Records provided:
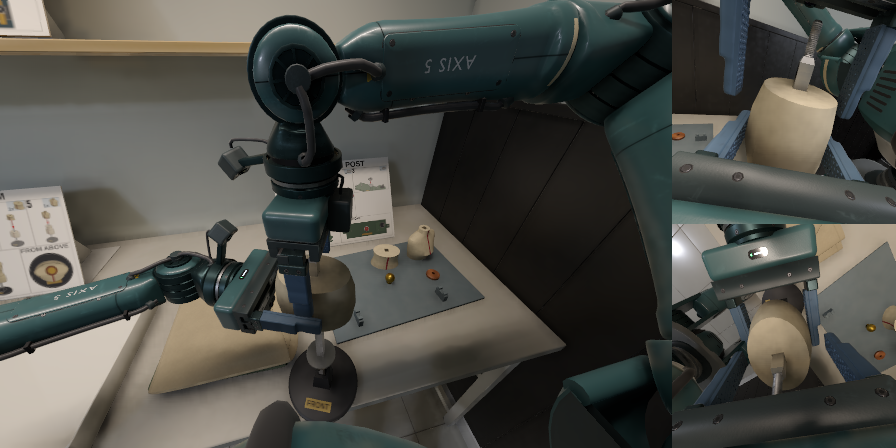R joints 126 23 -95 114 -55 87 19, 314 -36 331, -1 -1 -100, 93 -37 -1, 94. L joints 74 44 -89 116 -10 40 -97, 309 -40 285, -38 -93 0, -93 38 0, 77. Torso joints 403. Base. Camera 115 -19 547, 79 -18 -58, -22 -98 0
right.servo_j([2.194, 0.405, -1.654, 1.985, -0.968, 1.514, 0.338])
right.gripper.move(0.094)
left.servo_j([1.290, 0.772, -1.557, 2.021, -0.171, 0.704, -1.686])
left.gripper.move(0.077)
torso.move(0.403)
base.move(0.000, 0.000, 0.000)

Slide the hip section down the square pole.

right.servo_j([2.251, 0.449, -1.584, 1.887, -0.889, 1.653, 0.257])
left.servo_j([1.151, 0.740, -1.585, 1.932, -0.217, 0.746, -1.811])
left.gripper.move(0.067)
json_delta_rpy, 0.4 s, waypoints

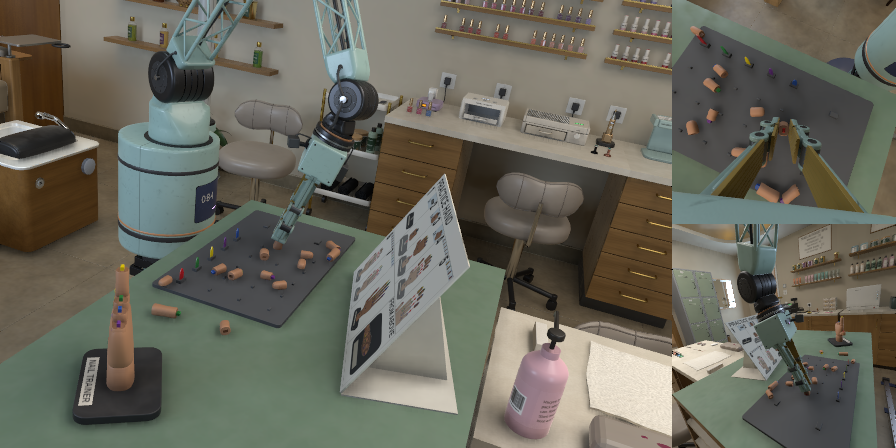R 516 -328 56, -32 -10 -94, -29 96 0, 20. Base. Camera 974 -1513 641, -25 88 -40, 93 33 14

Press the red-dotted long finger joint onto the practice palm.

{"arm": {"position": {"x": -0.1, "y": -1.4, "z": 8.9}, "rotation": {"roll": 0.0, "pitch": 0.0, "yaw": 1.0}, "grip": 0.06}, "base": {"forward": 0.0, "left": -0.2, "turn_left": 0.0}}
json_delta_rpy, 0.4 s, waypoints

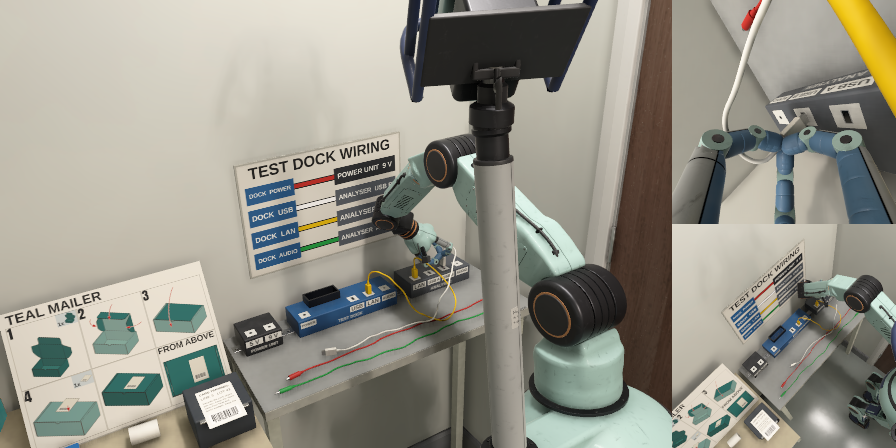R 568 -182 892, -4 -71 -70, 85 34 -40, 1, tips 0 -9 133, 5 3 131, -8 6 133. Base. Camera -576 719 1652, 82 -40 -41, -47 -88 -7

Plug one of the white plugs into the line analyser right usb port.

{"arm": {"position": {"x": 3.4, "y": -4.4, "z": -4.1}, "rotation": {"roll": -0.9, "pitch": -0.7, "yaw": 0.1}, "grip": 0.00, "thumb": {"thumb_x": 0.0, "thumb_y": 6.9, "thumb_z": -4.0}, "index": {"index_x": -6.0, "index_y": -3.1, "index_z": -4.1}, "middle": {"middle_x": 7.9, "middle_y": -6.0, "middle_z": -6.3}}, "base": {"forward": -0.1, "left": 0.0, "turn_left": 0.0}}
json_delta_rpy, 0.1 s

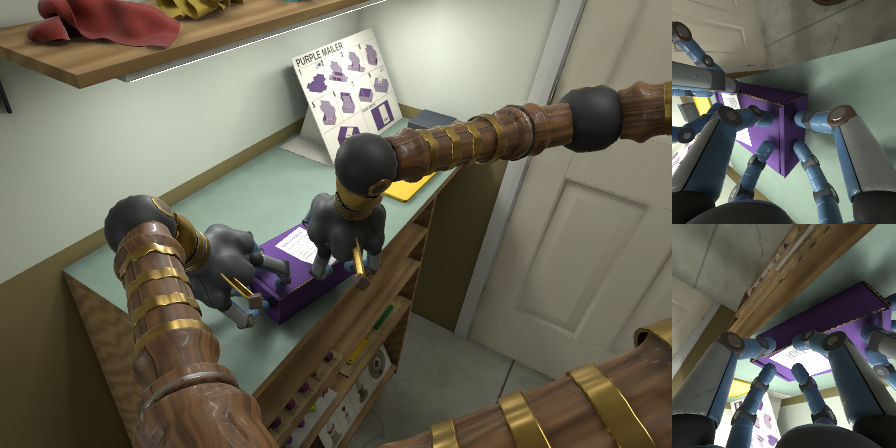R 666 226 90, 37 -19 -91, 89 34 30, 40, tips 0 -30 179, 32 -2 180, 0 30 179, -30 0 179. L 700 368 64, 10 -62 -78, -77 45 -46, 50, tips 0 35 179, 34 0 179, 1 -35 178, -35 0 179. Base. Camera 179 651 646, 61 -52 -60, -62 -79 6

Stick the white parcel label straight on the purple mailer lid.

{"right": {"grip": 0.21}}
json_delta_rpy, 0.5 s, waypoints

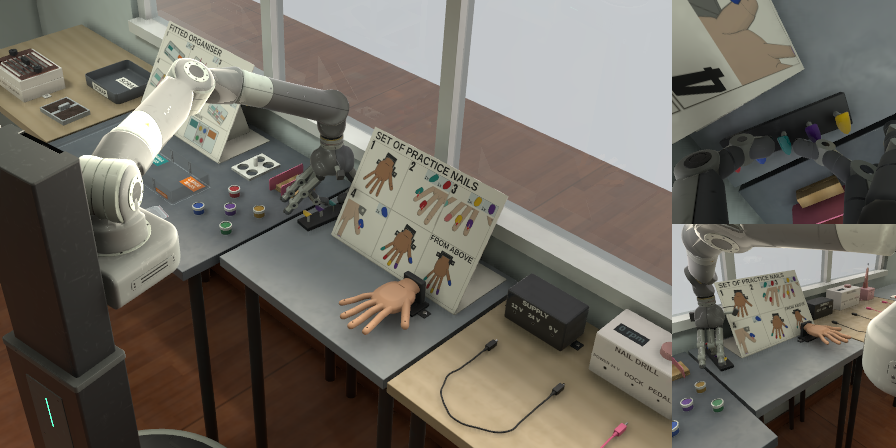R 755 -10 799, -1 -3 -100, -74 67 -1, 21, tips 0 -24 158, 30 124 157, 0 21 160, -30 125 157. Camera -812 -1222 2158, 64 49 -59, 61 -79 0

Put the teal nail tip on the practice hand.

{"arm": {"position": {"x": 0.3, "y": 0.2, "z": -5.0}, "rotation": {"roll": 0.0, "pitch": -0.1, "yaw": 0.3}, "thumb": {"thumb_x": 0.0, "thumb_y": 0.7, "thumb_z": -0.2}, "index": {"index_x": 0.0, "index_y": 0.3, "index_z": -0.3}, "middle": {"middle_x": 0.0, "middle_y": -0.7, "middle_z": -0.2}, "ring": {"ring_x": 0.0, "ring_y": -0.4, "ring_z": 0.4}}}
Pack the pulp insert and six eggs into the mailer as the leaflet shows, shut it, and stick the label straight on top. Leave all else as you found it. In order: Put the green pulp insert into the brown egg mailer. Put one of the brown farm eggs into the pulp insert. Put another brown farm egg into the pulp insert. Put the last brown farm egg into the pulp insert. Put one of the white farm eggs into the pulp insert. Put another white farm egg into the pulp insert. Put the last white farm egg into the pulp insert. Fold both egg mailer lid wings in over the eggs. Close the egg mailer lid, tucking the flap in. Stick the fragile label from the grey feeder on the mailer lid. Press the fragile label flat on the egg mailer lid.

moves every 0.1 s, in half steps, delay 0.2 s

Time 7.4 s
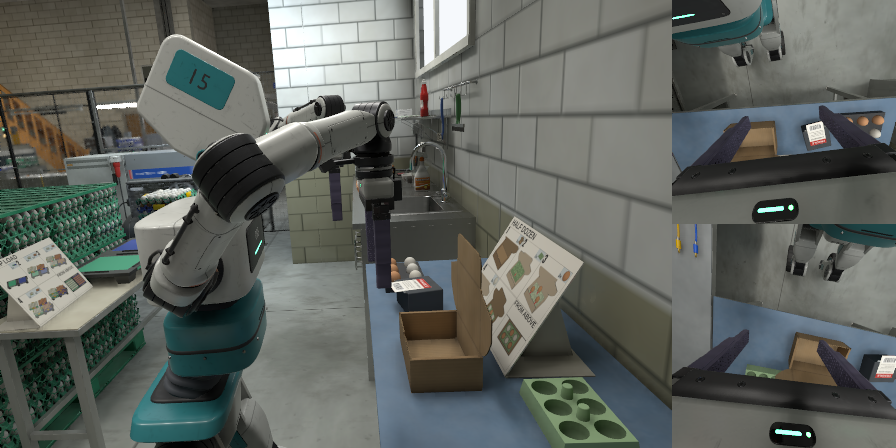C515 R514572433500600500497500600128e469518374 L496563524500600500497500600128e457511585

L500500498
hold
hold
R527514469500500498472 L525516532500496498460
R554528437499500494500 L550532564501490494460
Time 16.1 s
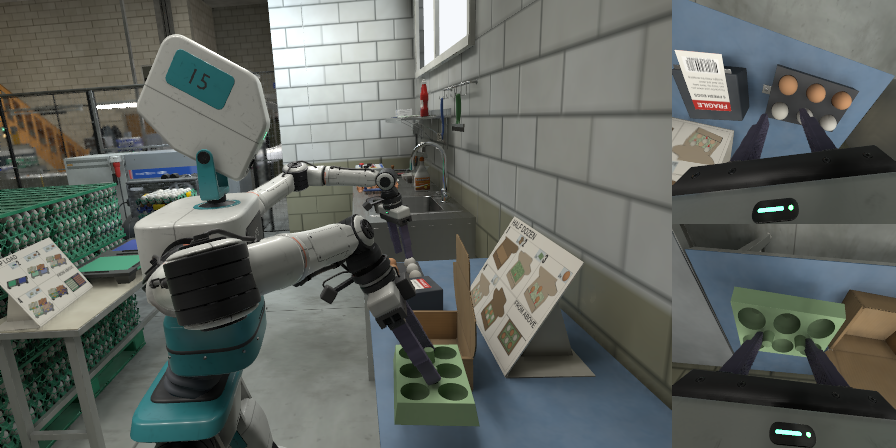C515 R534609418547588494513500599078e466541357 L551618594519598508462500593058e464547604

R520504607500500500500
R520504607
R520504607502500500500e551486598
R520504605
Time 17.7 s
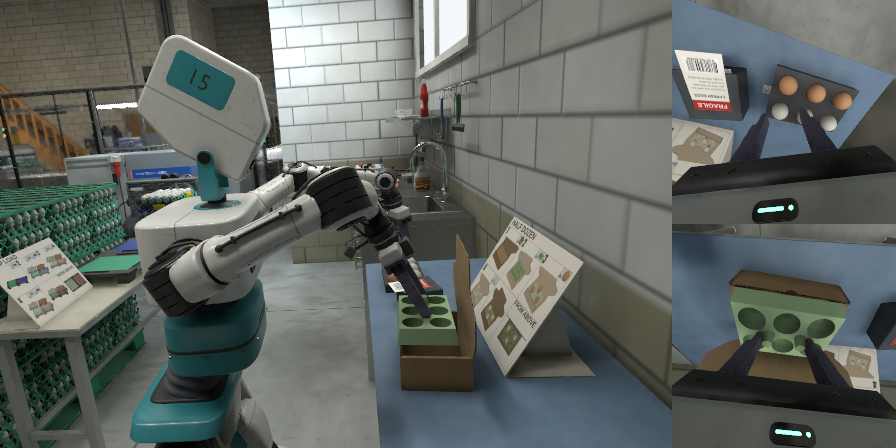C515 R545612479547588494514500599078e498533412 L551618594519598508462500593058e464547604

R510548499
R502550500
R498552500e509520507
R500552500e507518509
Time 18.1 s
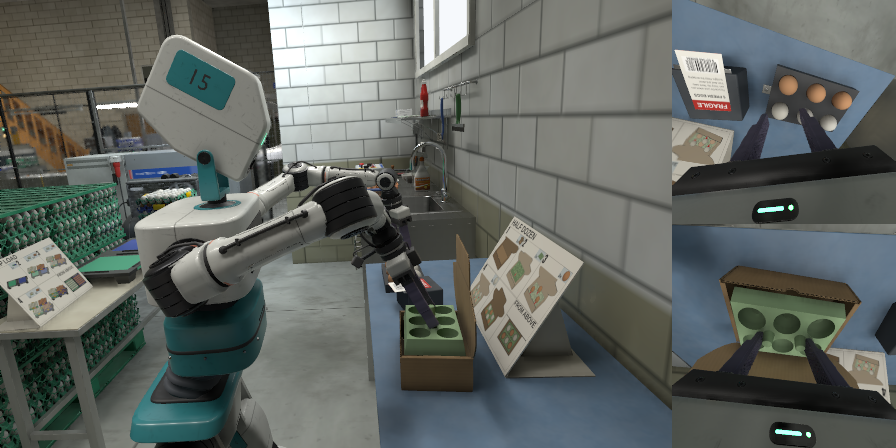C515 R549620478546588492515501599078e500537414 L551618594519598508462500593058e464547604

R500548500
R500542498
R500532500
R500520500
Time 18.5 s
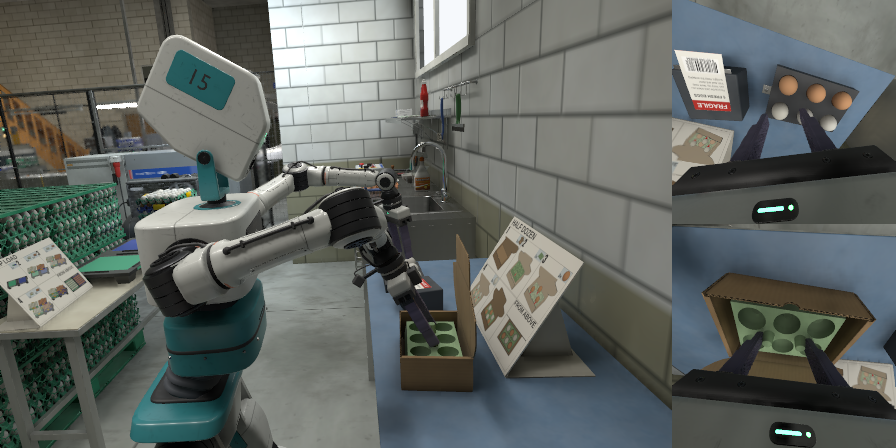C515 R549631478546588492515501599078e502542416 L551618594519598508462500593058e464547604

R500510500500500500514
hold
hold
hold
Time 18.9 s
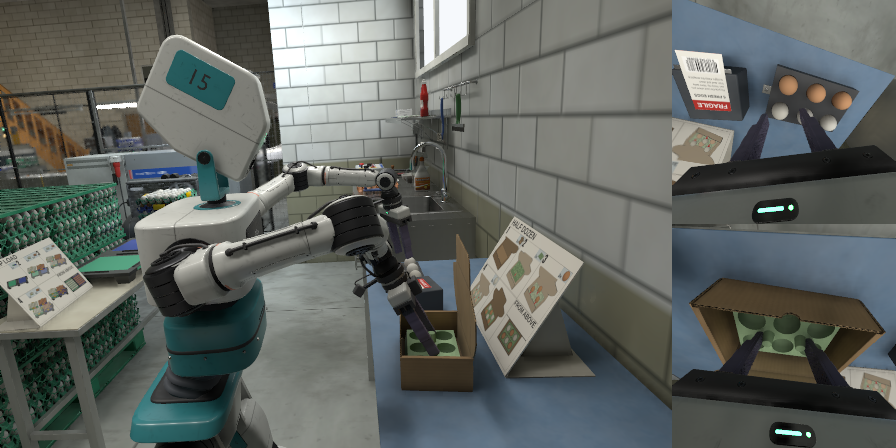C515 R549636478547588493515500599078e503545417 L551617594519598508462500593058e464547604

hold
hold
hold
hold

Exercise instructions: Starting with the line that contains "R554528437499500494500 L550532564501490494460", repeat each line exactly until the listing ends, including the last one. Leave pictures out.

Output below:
R554528437499500494500 L550532564501490494460
Time 16.1 s
C515 R534609418547588494513500599078e466541357 L551618594519598508462500593058e464547604

R520504607500500500500
R520504607
R520504607502500500500e551486598
R520504605
Time 17.7 s
C515 R545612479547588494514500599078e498533412 L551618594519598508462500593058e464547604

R510548499
R502550500
R498552500e509520507
R500552500e507518509
Time 18.1 s
C515 R549620478546588492515501599078e500537414 L551618594519598508462500593058e464547604

R500548500
R500542498
R500532500
R500520500
Time 18.5 s
C515 R549631478546588492515501599078e502542416 L551618594519598508462500593058e464547604

R500510500500500500514
hold
hold
hold
Time 18.9 s
C515 R549636478547588493515500599078e503545417 L551617594519598508462500593058e464547604

hold
hold
hold
hold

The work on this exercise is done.